The NIA is an individual award which is intended to support the project lead or in developing research independence, and the proposal should be developed accordingly.

Co-leads on NIAs must meet the general eligibility criteria for co-leads. However, they are not subject to the same eligibility restrictions as new investigators. Collaboration with more established researchers is permitted.

For example, in most cases we would not expect the co-lead to be from the same department, school, or similar facility as the project lead.

Researcher co-leads are not permitted on NIAs. NIAs are individual awards and designed to develop the independent research vision of the applicant, therefore it is not appropriate for someone else to have sufficient input into the research direction to have researcher co-lead status.
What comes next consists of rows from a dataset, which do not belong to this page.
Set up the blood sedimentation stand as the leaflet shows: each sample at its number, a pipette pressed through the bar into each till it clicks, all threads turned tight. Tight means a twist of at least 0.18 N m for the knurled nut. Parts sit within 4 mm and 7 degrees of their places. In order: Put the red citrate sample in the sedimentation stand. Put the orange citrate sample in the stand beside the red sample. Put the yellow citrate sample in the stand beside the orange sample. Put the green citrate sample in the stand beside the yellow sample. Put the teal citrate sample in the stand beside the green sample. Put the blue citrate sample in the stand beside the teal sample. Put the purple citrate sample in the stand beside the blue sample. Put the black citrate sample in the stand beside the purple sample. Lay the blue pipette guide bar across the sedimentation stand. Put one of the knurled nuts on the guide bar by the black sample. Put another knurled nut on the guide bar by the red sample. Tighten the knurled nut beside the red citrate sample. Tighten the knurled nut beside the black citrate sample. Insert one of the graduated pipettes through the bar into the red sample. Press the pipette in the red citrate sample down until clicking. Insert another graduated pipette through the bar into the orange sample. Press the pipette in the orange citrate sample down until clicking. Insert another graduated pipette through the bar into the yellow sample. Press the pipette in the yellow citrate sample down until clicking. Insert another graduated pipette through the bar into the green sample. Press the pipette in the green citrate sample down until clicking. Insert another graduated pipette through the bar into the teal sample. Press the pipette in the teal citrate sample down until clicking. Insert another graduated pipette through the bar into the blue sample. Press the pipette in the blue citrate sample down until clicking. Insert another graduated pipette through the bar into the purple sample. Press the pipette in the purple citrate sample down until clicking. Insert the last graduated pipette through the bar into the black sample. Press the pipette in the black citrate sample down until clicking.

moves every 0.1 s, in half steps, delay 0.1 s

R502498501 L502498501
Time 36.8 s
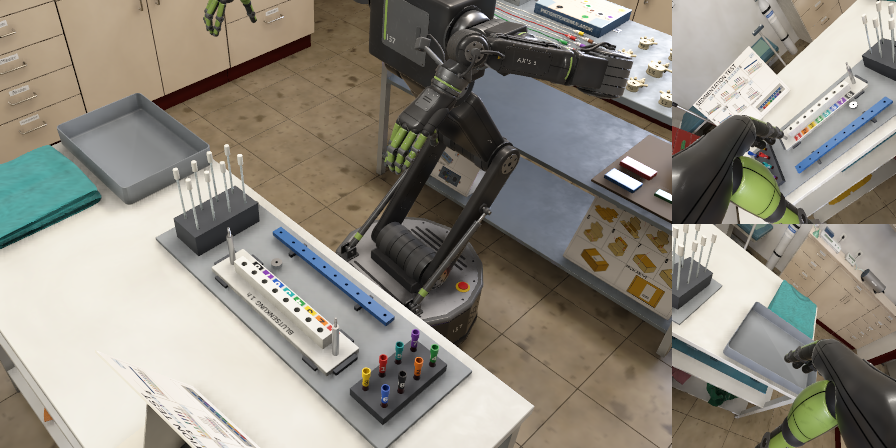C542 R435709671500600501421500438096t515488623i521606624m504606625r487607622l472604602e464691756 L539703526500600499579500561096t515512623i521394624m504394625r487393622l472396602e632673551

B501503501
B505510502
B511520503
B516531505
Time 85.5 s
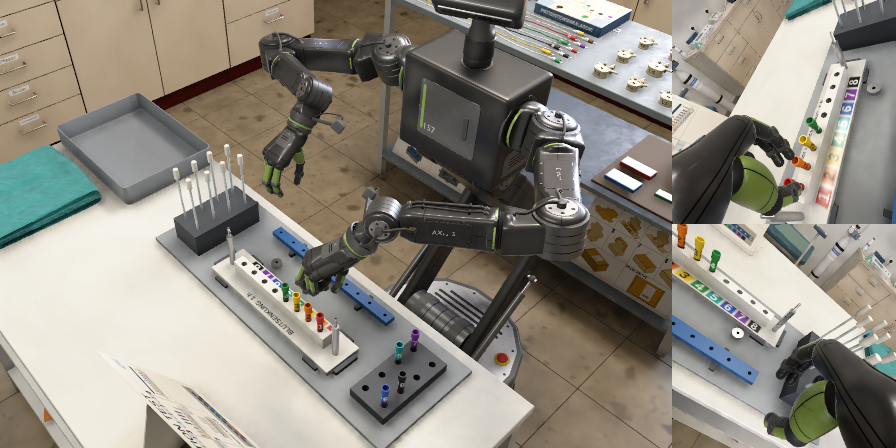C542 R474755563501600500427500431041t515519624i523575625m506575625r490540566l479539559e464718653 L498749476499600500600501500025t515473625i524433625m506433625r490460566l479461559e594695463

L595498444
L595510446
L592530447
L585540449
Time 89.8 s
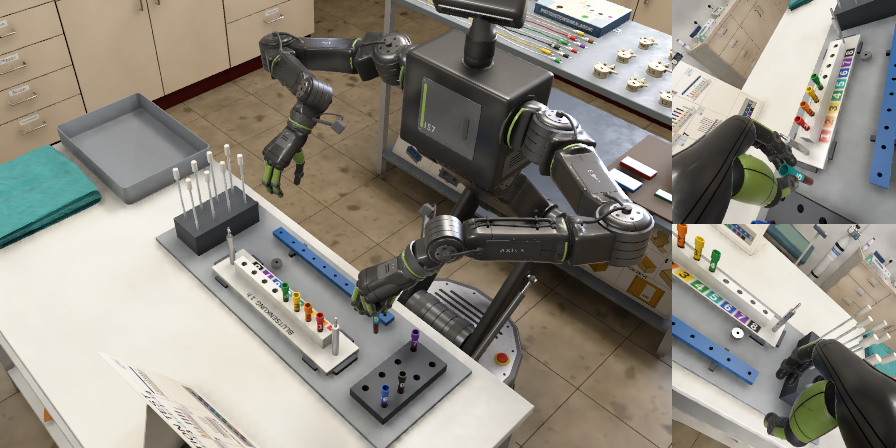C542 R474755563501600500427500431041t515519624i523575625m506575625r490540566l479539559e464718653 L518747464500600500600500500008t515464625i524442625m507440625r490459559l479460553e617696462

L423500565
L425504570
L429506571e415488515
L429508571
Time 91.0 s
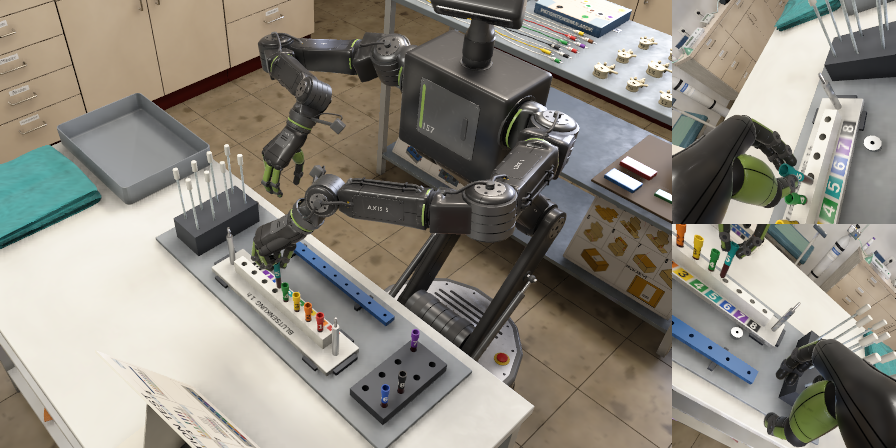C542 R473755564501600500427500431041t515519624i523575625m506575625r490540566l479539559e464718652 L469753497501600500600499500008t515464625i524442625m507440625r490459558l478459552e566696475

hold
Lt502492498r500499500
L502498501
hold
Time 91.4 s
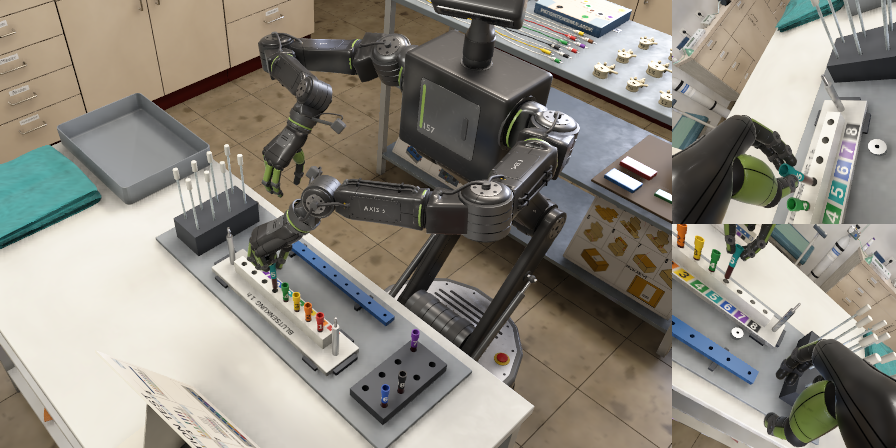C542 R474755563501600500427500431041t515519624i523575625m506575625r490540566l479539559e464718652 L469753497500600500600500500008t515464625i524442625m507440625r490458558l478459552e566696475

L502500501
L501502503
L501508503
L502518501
The UKRI-RCN Money Follows Cooperation Agreement does not apply to the EPSRC NIA funding opportunity.

Can I include equipment or instrument development on a NIA?

Yes, if it is project-specific and justified. Those who are seeking to substantially exceed this value should consider other funding mechanisms.

Can I have project partners on a NIA?

Yes. Project partners are treated the same way as standard mode grants project partners letter of support. Please note that academic project partners cannot be from the same institution as the applicant. Please see the ‘project partners’ section in the UKRI Funding Service form.

Can I transfer with my NIA to a different institution?

Yes, if there is a minimum of six months duration left on the grant. A request to transfer to another host organisation should be submitted via your research office. Equivalent or greater research organisation support should be described and provided by the new institution.

Can my NIA be transferred to a new principal investigator (‘project lead’ in the UKRI Funding Service)?

In general no, a NIA can only be held by the original applicant. There may be some circumstances where we would permit the project to continue under the guidance of a new project lead, but you must write to us first. Such circumstances may include the project nearing completion, or the need to maintain staff in post.